The first part of this work focuses directly on the main security problem, describing a new approach, based on simulating tools, to analyze and verify harbours protection levels. Traditionally based on trial-and-error methodologies, building an underwater anti-intrusion system is a complex operation, starting from choosing the right sensors to be placed in the specific scenario to configuration deployments into the water. Using a simulating tool can be an efficient way to get better information on the anti-intrusion behaviour before dipping any sensor into the water and then with a very limited influence on the normal port activities. More specifically this could even be the only solution for civilian ports protection. The simulator tool is based on a GIS architecture, acoustic and magnetic sensor models and an event driven simulator to simulate the sensors performance in their relation with the specific sea environment and intruder classes (diver, ships, etc), providing operational and ready-for-action data in order to build or modify an anti-intrusion system.
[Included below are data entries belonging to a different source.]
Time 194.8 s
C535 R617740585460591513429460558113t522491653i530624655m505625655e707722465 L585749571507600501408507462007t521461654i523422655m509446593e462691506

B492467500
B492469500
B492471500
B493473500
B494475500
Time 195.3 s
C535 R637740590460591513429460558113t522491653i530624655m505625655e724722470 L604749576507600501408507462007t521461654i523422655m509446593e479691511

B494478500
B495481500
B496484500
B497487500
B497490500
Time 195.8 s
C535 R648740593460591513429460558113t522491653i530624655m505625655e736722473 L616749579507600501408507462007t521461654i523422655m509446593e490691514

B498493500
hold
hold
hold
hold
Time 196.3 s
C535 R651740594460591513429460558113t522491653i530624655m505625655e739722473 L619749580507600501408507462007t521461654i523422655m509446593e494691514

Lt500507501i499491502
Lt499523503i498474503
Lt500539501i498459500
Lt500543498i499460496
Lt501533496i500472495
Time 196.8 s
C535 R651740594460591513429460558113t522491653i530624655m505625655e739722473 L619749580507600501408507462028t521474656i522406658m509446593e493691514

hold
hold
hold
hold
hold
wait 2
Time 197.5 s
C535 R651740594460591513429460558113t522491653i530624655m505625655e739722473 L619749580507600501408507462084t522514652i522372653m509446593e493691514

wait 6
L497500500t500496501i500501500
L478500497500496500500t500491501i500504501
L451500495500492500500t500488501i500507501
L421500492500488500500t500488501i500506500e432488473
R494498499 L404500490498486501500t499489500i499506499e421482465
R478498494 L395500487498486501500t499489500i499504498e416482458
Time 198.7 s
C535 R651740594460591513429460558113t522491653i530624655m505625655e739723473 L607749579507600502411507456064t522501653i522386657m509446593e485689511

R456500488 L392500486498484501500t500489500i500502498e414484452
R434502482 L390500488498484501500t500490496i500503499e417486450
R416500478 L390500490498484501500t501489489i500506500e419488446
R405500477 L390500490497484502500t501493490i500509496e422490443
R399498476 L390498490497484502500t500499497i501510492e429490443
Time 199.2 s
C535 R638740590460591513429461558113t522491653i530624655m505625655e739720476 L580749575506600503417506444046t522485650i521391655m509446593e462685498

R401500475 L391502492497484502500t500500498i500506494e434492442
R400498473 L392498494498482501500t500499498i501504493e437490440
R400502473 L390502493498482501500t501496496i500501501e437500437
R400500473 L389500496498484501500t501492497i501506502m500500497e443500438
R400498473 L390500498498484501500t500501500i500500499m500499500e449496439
The second part describes four low-cost monitoring systems for marine areas and the major problems connected with the underwater localization. All the systems, based on passive acoustic hydrophones, can be used to protect and monitor non-critical zones such as fishing farming installations, archaeological sites or protected marine areas, and in general in situation in which access may be always or temporary forbidden to unauthorized personnel.
The first system shown is based on only one hydrophone, using a very simple acoustic propagation model, to track and localize the threat. Two and three hydrophones systems are then described making the installation more complex and expensive but effectively increasing the localization performance and reliability.
Finally, the discussion goes further using an autonomous underwater vehicle with very limited computational and signal acquisition capabilities to localize a fixed underwater source of sound. In this part the problem is not in the localization itself, for the vehicle can carry up to four hydrophones, a number that is sufficient to localize exactly a sound source in a three dimensional scenario, while the challenge is in the very limited vehicle acquisition resources which make useless all the traditional localization algorithms based on reliable signal delays among the hydrophones.

Besides, while the security problem has to be investigated directly, underlining systems performance with respect to specific threats, on the other side, it involves even several side tasks that have to be accomplished to make the general one completed. Protecting marine areas means having the best knowledge of the areas we are interested in, and then providing a large amount of data both from historical databases and from new experiments in order to get up-to-date geographic and environmental information.
The third part of the thesis is in fact related to a very important but side field in the whole security aspect and it concerns with marine areas exploration through a platoon of autonomous underwater vehicles (AUVs) performing point-wise measurements or observations.
The proposed algorithms, based on a fuzzy like approach or on the use of radial basis functions (RBFs), allow to adapt vehicles exploration to the specific conditions the agents are into, without any need of an a-priori knowledge of the mission area, incrementally controlling the approximation error of the overall environmental quantity as the mission goes on and new scattered data are provided. The algorithms can be applied to more general cases in which point-wise measurements are required and mobile sensors networks are used, even though, in this thesis, they are especially aimed to environmental monitoring and exploration of oceanic regions.